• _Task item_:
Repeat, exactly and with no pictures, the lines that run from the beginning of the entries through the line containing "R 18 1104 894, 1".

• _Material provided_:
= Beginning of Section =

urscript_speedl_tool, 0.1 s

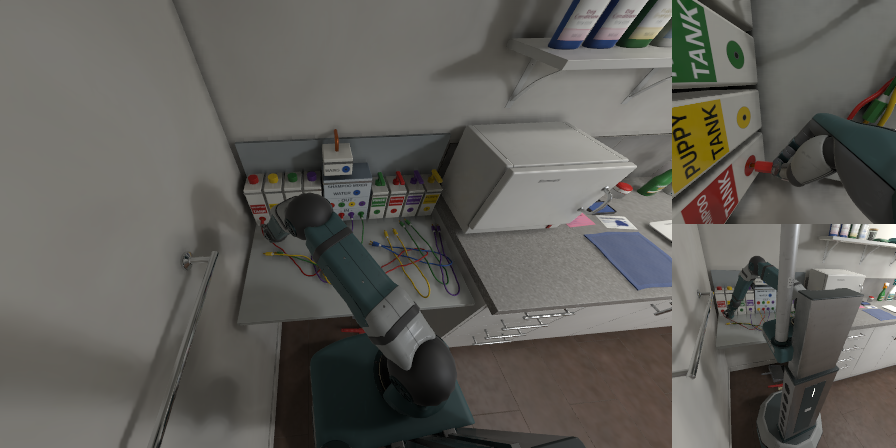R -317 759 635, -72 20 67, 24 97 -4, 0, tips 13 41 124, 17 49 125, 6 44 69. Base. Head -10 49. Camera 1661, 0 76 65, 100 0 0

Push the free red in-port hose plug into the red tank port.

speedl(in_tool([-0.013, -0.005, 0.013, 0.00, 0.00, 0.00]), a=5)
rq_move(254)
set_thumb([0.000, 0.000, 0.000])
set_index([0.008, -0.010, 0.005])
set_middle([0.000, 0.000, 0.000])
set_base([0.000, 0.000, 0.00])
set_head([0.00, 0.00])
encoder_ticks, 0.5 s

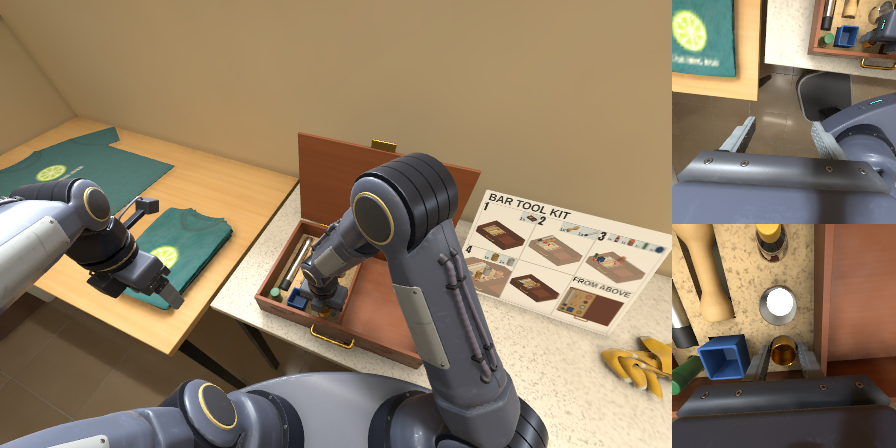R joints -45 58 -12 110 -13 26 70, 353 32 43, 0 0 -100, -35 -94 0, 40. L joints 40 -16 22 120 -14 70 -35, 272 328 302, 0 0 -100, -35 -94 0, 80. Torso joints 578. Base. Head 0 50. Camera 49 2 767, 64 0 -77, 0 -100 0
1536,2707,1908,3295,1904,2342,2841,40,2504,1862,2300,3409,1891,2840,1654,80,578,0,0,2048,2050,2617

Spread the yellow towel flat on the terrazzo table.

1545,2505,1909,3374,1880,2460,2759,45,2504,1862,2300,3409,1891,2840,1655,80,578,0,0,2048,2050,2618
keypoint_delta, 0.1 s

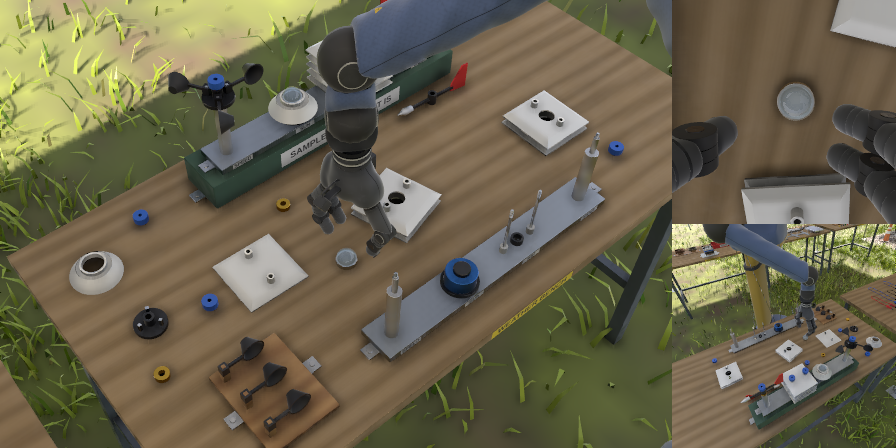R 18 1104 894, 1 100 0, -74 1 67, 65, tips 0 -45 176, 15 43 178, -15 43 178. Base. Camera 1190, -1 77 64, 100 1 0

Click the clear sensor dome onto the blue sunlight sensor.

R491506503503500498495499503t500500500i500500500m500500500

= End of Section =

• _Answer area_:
urscript_speedl_tool, 0.1 s

R -317 759 635, -72 20 67, 24 97 -4, 0, tips 13 41 124, 17 49 125, 6 44 69. Base. Head -10 49. Camera 1661, 0 76 65, 100 0 0

Push the free red in-port hose plug into the red tank port.

speedl(in_tool([-0.013, -0.005, 0.013, 0.00, 0.00, 0.00]), a=5)
rq_move(254)
set_thumb([0.000, 0.000, 0.000])
set_index([0.008, -0.010, 0.005])
set_middle([0.000, 0.000, 0.000])
set_base([0.000, 0.000, 0.00])
set_head([0.00, 0.00])
encoder_ticks, 0.5 s

R joints -45 58 -12 110 -13 26 70, 353 32 43, 0 0 -100, -35 -94 0, 40. L joints 40 -16 22 120 -14 70 -35, 272 328 302, 0 0 -100, -35 -94 0, 80. Torso joints 578. Base. Head 0 50. Camera 49 2 767, 64 0 -77, 0 -100 0
1536,2707,1908,3295,1904,2342,2841,40,2504,1862,2300,3409,1891,2840,1654,80,578,0,0,2048,2050,2617

Spread the yellow towel flat on the terrazzo table.

1545,2505,1909,3374,1880,2460,2759,45,2504,1862,2300,3409,1891,2840,1655,80,578,0,0,2048,2050,2618
keypoint_delta, 0.1 s

R 18 1104 894, 1 100 0, -74 1 67, 65, tips 0 -45 176, 15 43 178, -15 43 178. Base. Camera 1190, -1 77 64, 100 1 0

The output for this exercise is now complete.